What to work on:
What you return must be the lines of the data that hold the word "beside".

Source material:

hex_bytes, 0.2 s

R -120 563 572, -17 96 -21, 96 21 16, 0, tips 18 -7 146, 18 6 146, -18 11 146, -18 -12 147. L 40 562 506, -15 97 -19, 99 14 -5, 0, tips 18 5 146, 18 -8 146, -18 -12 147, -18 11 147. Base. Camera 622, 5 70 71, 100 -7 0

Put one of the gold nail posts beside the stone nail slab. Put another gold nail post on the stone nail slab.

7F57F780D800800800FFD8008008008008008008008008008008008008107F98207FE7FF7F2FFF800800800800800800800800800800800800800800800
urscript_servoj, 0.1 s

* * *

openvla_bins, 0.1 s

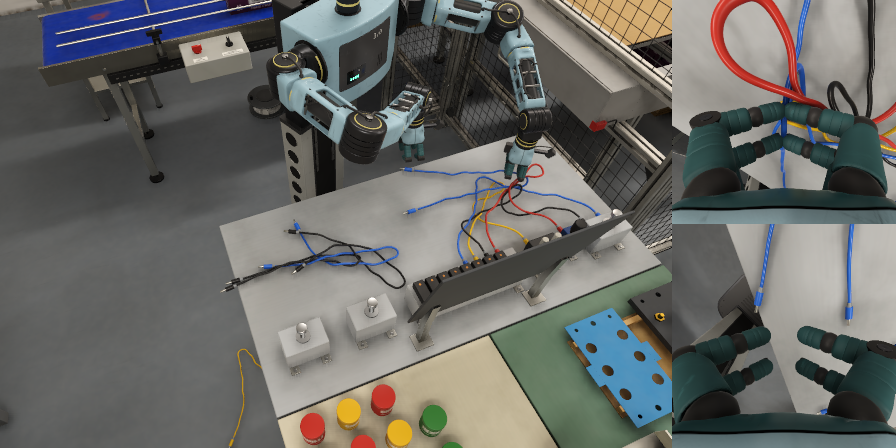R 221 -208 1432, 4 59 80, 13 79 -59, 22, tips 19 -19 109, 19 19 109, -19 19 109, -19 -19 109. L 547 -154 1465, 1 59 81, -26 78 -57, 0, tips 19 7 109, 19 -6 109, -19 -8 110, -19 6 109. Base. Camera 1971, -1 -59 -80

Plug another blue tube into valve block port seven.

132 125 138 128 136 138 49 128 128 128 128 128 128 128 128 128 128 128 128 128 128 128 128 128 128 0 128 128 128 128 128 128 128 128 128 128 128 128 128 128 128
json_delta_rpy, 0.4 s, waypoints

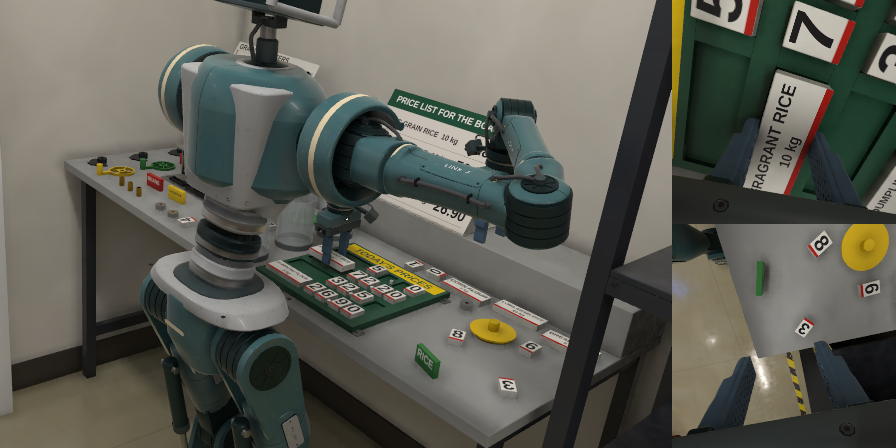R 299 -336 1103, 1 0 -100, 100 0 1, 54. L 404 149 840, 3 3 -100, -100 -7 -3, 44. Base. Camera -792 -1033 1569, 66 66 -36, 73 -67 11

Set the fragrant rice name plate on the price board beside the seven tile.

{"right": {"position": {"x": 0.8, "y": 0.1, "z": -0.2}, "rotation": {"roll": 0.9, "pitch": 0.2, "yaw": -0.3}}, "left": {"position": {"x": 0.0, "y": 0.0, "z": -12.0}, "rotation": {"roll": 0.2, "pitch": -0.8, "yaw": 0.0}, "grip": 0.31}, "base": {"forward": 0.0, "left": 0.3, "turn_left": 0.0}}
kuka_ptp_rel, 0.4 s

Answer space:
Put one of the gold nail posts beside the stone nail slab. Put another gold nail post on the stone nail slab.
Set the fragrant rice name plate on the price board beside the seven tile.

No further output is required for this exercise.